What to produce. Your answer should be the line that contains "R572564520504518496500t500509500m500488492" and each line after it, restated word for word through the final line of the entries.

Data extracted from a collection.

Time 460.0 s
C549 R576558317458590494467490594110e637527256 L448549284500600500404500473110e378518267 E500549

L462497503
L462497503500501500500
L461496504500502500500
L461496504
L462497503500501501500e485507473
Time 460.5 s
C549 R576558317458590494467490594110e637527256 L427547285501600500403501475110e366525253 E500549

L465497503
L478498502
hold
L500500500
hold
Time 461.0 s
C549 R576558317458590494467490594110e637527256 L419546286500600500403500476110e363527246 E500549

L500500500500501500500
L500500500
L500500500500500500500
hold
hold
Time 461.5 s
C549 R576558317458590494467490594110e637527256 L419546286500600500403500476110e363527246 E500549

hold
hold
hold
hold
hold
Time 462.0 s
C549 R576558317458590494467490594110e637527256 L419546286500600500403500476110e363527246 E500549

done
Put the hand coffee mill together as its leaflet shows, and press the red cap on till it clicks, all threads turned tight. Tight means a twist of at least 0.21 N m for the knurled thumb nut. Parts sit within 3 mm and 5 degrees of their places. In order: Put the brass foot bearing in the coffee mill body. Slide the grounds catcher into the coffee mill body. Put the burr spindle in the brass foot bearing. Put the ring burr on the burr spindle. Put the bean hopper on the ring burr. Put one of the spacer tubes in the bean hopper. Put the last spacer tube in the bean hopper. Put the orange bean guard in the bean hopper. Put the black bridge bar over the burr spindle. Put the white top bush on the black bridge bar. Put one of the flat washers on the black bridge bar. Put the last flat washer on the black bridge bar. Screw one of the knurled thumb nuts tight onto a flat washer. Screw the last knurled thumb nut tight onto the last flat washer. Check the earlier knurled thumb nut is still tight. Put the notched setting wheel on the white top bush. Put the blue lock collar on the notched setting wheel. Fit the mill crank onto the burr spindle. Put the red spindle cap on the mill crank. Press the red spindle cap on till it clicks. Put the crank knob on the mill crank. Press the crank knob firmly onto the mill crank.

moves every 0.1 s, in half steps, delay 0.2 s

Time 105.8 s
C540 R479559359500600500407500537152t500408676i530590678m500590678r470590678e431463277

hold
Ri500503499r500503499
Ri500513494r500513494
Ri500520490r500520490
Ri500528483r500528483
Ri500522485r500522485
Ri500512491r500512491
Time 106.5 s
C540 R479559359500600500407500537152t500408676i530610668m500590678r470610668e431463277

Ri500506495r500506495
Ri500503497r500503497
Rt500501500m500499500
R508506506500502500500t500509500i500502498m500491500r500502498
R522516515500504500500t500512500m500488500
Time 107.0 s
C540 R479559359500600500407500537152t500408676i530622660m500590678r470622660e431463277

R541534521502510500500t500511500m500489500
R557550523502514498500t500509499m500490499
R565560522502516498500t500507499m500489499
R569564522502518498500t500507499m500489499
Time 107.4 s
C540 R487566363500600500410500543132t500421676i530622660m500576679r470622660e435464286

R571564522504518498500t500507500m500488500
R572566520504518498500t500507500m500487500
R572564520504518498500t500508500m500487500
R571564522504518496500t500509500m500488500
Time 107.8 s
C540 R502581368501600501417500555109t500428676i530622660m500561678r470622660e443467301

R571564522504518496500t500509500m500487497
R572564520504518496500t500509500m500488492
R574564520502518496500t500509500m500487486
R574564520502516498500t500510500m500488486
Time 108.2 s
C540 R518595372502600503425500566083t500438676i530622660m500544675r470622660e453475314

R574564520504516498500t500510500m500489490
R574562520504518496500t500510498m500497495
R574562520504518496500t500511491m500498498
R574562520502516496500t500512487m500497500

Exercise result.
R572564520504518496500t500509500m500488492
R574564520502518496500t500509500m500487486
R574564520502516498500t500510500m500488486
Time 108.2 s
C540 R518595372502600503425500566083t500438676i530622660m500544675r470622660e453475314

R574564520504516498500t500510500m500489490
R574562520504518496500t500510498m500497495
R574562520504518496500t500511491m500498498
R574562520502516496500t500512487m500497500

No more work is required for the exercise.